Kentsel dönüşüm projelerinin semtlerin dokusunu nasıl değiştirdiğine dikkat çekilen raporda, bu dönüştürme sürecinin yerleşik halkın sosyo-kültürel yapısını görmezden geldiği tespitinde bulunuluyor. Tophane olayı da mahalle kültürü ve tarihsel derinlik; medya, aydınlar ve siyasilerin olaya bakışı bağlamıyla birlikte bu çerçevede ele alınıyor.
"Tophane Örneğinde Sanat Algısı ve Kentsel Dönüşüm" adı verilen raporun sunumunda şu ifadelere yer veriliyor:
Birçok medeniyete ev sahipliği yapan, farklı inanç ve kültürleri içinde barındıran şehirler; kültürel, sanatsal, toplumsal özellikleriyle varlıklarını anlamlı kılarken, küreselleşmenin etkilerinin giderek daha fazla hissedildiği günümüzde, bu özelliklerini korumakta daha çok zorlanır oldular.
Bugün İstanbul için de benzer bir sürecin varlığını tespit etmek zor değil.
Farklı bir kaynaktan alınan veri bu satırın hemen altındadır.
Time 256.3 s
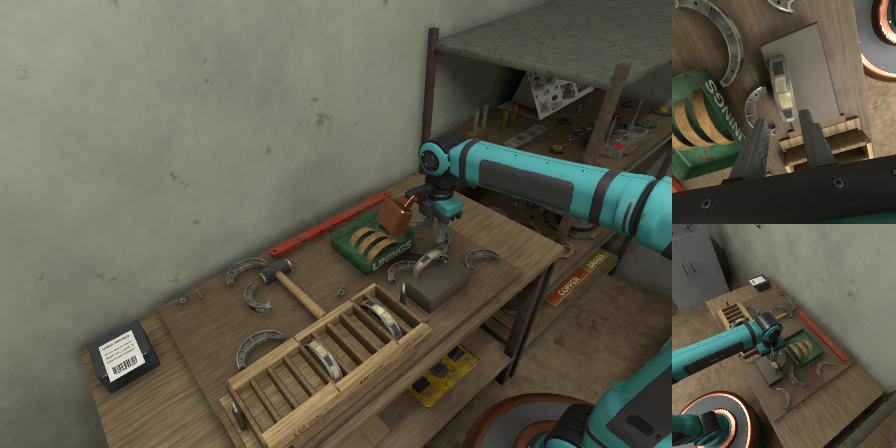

Kentsel dönüşüm projeleriyle pek çok tarihi mekân ve semtler yeniden yapılandırılırken, yapılanma sırasında bazı semtlerin dokusu değiştirilip/dönüştürülüyor.
Bir zamanlar "varoş" nitelemesiyle yok sayılan ve göç yoluyla şehre intikal etmiş vatandaşlarımızın yerleşimine terk edilen birçok semt, son yıllarda giderek artan bir ilgiyle adeta yeniden keşfediliyor. Söz konusu ilginin doğal bir gereği olarak yeniden yapılandırılma sürecine giren semtler, yerleşik halkın sosyo-kültürel yapısı görmezden gelinerek, yeni yerleşimcilerin istediği biçime sokuluyor.
Küreselleşmenin etkisiyle biçimlenen sanat algısı kendi toplumsal değerlerini ötekileştirerek, yeni bir alanda varlığına anlam bulmaya çalışıyor. Ne hazindir ki, bugün ülkemizde sanat ve sanatçıyı temsilen ortaya konan faaliyetler çoğu kez geleneksel değer ve kültürleri yok sayar bir biçimde icra edilmektedir.
İstanbul'un tarihi semtlerinden biri olan Tophane de bu sürece, "tarihi ve kültürel" değerleri dikkate alınmadan dâhil edildi.
Kamuoyunda taraflı ve sübjektif bir yaklaşımla gündeme gelen "Tophane Olayı", kapsamlı bir analize ve sağlıklı bir değerlendirmeye ihtiyaç duyuyor.